Israel's FM Lieberman: Europe's silence in the face of Erdogan's anti-Israel outbursts leads to surge of anti-Sem
Israeli Foreign Minister Avigdor Lieberman said that Europe's silence in the face of Turkish President Recep Tayyip Erdogan's anti-Israel attacks is one of the reasons for the surge of anti-Semitism in Europe.
In a meeting in Jerusalem with Israeli ambassadors, he declared: “European states’ silence in the face of the recurring diatribes of Erdogan, who calls our state a terror state, leads to the same murderous hatred against Jews in Europe.’’
His comments came after Erdogan, who has a longstanding record of anti-Semitic statements, criticized on Monday Israeli Prime Minister Benjamin Netanyahu for “daring” to attend an anti-terror solidarity march in Paris and accused Israel of committing “state terrorism” against the Palestinians.
‘’It’s bad enough that leaders in Europe fail to condemn blatant human rights violations in Turkey itself,’’ Lieberman declared, “but their ignoring of the hatred and the incitement against Israel that this man cultivates is something that we cannot ignore.”

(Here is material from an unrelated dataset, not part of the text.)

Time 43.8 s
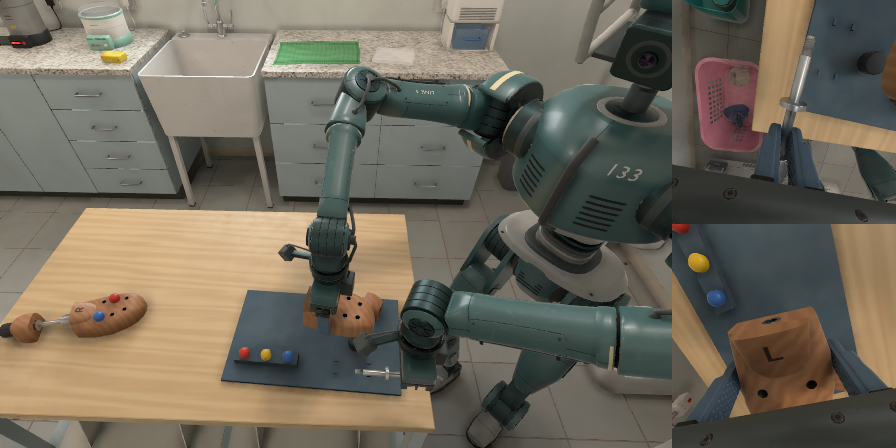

He added: “If one looks for the reasons for increasing anti-Semitism in Europe — why and how it happens — this is one of the reasons. The silence of the lambs of cultured Europe — the Europe of political correctness — in the face of an anti-Semitic neighborhood bully like Erdogan and his friends brings us back to the situation of the 1930s.”
The Israeli Foreign Minister also deplored international media coverage of the attack against the kosher supermarket in Paris, in which four Jews were killed.
“CNN, for example, tried to ignore the Jewish angle. When speaking of the incident at the Hyper Cacher store, the network’s journalist intentionally failed to mention that the store belonged to Jews and that the hostages and those killed were Jews who were targeted only because of their religion.’’
He continued, ‘’Across Europe, the discourse on the Paris attacks focused on freedom of expression, radicalism and Islamophobia. But the Jewish and anti-Semitism angles were not mentioned.’’
‘’And that’s especially grave in light of previous events,’’ he said in reference to the attacks on a Jewish school in Toulouse and the Brussels Jewish museum. “The ignoring of the Jewish angle is something we must not let pass silently,” he stressed.